The patients were followed up through outpatient service once every 3 to 6 months in the first 3 years, once every 6 months in the next 3 to 5 years, and finally once a year after 5 years. The follow-up included a physical examination, serum carcinoembryonic antigen (CEA) detection, and a computed tomography (CT) scan (chest/abdomen/pelvis). At the same time, we will follow up the patient’s condition by telephone every 6 months.

Statistical analysis

The data for this retrospective analysis were frozen on 30 May 2021. DFS was defined as the time from surgery to the first event of local or metastatic recurrence, second primary cancer, or death from any cause. All data were analyzed by univariate and multivariate logistic regression using SPSS 26.0 statistical software (IBM Corp., Armonk, NY, USA). Chi-square test was used for categorical variables. Continuous variables with normal distribution are expressed as mean ± standard deviation, and continuous variables with nonnormal distribution are expressed as median and interquartile spacing. To control confounding factors, we included variables with P<0.05 from the univariate analysis in the multivariate logistic regression analysis model and used the “enter” method for analysis. In the univariate analysis, we listed the odds ratio (OR) or hazard ratio (HR) and the 95% CIs of all variables. In the multivariate analysis, we listed the OR or HR and the 95% CIs of the variables included in the model. All analyses were performed using a two-tailed test. P<0.05 indicated that the difference was statistically significant.

Results

Patient characteristics

A total of 1,357 patients with stage II colon cancer were included in the analysis. Of these patients, 1,131 had proficient MMR (pMMR) status and 226 had dMMR status. There were 94 dMMR patients with high-risk factors. The screening process is shown in Figure 1.

Figure 1 Flow chart of enrolled patients. MMR, mismatch repair; MSI, microsatellite instability; dMMR, deficient MMR; pMMR, proficient MMR; KRAS, Kirsten rat sarcoma viral oncogene homolog.

In the total population of patients with stage II colon cancer, patients aged 50 years or older were more common in the pMMR group than in the dMMR group (80.5% vs. 61.9%, P<0.001). In other words, patients in the dMMR group were more likely to be younger. Poor differentiation (9.6% vs. 31.9%, P<0.001) and mucinous components in tumor tissues (7.3% vs. 18.6%, P<0.001) were more common in the dMMR group, while perineural invasion (11.9% vs. 1.8%, P<0.001) and fewer than 12 excised lymph nodes (8.0% vs. 3.1%, P=0.010) were more common in the pMMR group. Postoperative adjuvant chemotherapy was also statistically different between the pMMR and the dMMR groups (39.7% vs. 46.9%, respectively, P=0.044). The baseline characteristics of the 2 MMR statuses are presented in Table 1.

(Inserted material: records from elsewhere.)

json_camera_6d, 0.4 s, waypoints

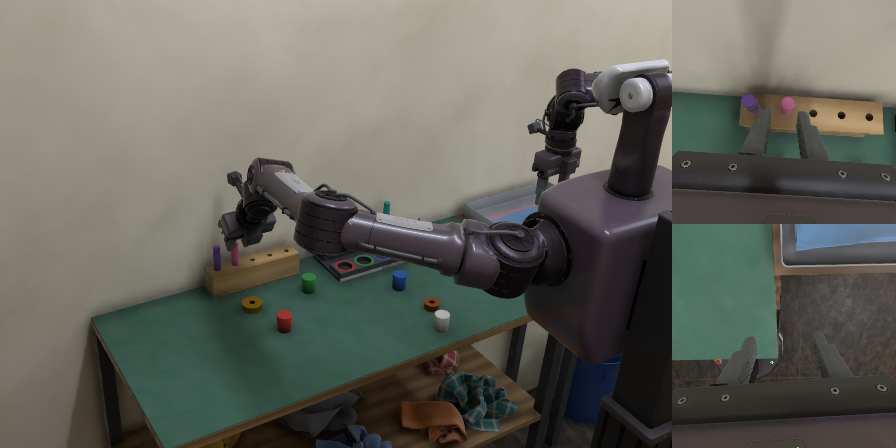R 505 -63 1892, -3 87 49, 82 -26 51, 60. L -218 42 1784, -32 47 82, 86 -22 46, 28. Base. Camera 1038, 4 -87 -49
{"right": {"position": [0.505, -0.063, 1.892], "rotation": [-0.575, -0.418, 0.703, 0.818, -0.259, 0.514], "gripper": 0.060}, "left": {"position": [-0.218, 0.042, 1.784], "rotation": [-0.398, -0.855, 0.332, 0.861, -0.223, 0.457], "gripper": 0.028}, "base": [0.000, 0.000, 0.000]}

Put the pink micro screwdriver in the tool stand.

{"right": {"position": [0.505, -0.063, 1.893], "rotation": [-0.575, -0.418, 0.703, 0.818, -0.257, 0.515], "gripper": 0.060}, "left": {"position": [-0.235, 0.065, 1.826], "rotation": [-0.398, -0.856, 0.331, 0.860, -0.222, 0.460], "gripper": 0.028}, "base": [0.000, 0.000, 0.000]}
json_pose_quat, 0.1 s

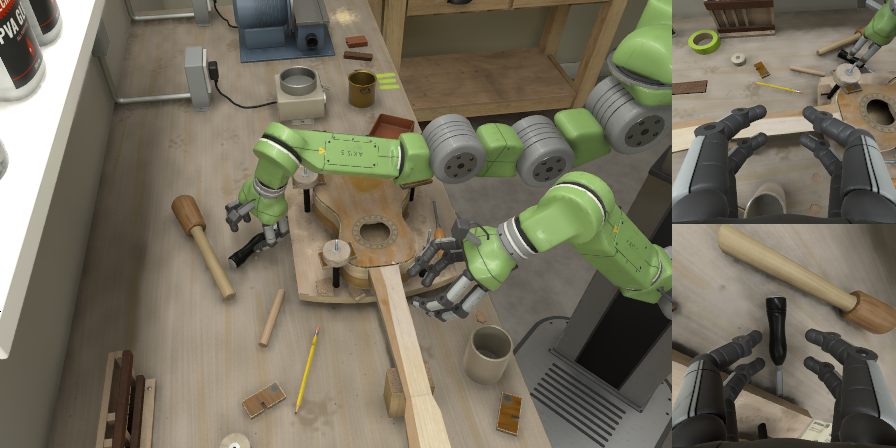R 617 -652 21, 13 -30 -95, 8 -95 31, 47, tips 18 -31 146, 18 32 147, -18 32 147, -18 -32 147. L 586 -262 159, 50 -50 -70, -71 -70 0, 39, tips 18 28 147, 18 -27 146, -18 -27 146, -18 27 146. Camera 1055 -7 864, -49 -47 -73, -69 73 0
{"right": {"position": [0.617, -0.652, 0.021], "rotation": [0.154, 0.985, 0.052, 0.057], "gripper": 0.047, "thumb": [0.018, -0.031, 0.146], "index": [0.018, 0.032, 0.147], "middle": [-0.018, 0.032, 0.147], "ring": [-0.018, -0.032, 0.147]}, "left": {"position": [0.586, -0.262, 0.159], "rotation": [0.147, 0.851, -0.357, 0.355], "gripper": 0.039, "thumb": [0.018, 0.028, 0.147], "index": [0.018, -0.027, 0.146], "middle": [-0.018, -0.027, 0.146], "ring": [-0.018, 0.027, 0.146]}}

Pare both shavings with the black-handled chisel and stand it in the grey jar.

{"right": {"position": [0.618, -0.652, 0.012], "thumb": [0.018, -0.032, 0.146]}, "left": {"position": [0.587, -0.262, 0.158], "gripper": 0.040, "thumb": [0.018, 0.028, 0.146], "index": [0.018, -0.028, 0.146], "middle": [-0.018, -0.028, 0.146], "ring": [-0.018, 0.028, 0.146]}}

The results of the multivariate logistic regression analysis are shown in Table 2. Age ≥50 years (OR =0.401, 95% CI: 0.288–0.558, P<0.001), perineural invasion (OR =0.132, 95% CI: 0.047–0.368, P<0.001), and fewer than 12 excised lymph nodes (OR =0.427, 95% CI: 0.188–0.968, P=0.042) were independent risk factors for pMMR, while poor differentiation (OR =5.800, 95% CI: 3.437–9.787, P<0.001) was an independent risk factor for dMMR.

Prognostic analysis of stage II dMMR colon cancer patients with high-risk factors

The median overall follow-up was 18.9 months. We performed a Cox regression prognostic analysis on patients with stage II colon cancer, and the results are shown in Table 3. The multivariate analysis showed that patients with dMMR had a better prognosis than patients with pMMR (HR =0.328, 95% CI: 0.152–0.708, P=0.005), and the difference was statistically significant. This indicated that dMMR might be an independent prognostic factor in patients with stage II colon cancer, which was consistent with the conclusions of previous clinical studies. Pathologic stage T4 (HR =1.588, 95% CI: 1.058–2.384, P=0.026), perineural invasion (HR =3.101, 95% CI: 2.103–4.572, P<0.001), and fewer than 12 excised lymph nodes (HR =2.021, 95% CI: 1.250–3.267, P=0.004) were also independent prognostic factors in patients with stage II colon cancer. We also included some other factors which may influence patients’ prognosis for cox regression model (Table S1), and the results were similar to that in Table 3.

We divided the stage II colon cancer population into 4 groups: dMMR patients without high-risk factors (n=132), dMMR patients with high-risk factors (n=94), pMMR patients without high-risk factors (n=717), and pMMR patients with high-risk factors (n=414). The DFS of each group is shown in Figure 2. The prognosis of the pMMR with high-risk factors group was worse than that of the other 3 groups, and the difference was statistically significant. There was no significant difference in DFS among dMMR patients without high-risk factors, dMMR patients with high-risk factors, and pMMR patients without high-risk factors. The survival curve of the dMMR with high-risk factors group was similar to that of the dMMR without high-risk factors group (HR =1.285, 95% CI: 0.273–6.051, P=0.607) and separated from that of the pMMR without high-risk factors group (HR =0.573, 95% CI: 0.245–1.337, P=0.542). This indicated that dMMR patients with high-risk factors still had a relatively good prognosis.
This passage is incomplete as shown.